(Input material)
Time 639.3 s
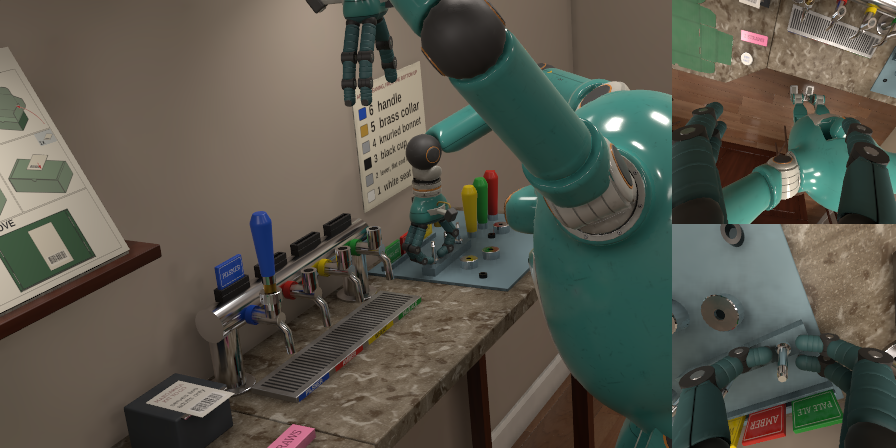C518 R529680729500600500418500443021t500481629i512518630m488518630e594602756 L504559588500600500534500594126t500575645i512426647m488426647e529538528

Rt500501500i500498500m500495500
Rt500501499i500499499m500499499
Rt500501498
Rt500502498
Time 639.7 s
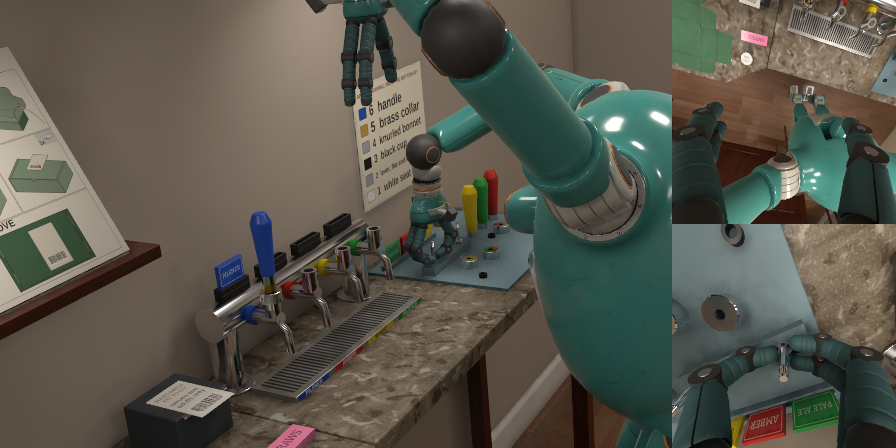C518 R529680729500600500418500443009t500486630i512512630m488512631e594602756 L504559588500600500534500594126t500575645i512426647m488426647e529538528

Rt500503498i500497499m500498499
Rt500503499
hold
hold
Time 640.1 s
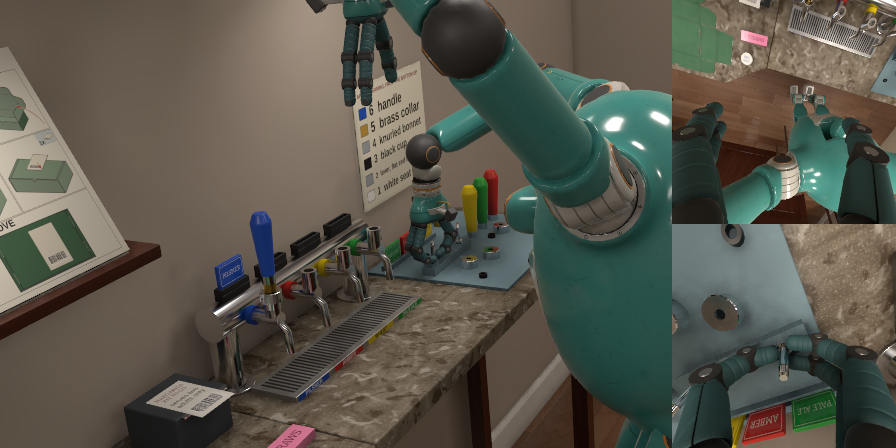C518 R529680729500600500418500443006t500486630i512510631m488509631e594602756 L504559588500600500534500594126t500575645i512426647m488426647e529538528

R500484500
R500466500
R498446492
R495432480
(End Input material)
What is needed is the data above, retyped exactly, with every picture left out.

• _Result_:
Time 639.3 s
C518 R529680729500600500418500443021t500481629i512518630m488518630e594602756 L504559588500600500534500594126t500575645i512426647m488426647e529538528

Rt500501500i500498500m500495500
Rt500501499i500499499m500499499
Rt500501498
Rt500502498
Time 639.7 s
C518 R529680729500600500418500443009t500486630i512512630m488512631e594602756 L504559588500600500534500594126t500575645i512426647m488426647e529538528

Rt500503498i500497499m500498499
Rt500503499
hold
hold
Time 640.1 s
C518 R529680729500600500418500443006t500486630i512510631m488509631e594602756 L504559588500600500534500594126t500575645i512426647m488426647e529538528

R500484500
R500466500
R498446492
R495432480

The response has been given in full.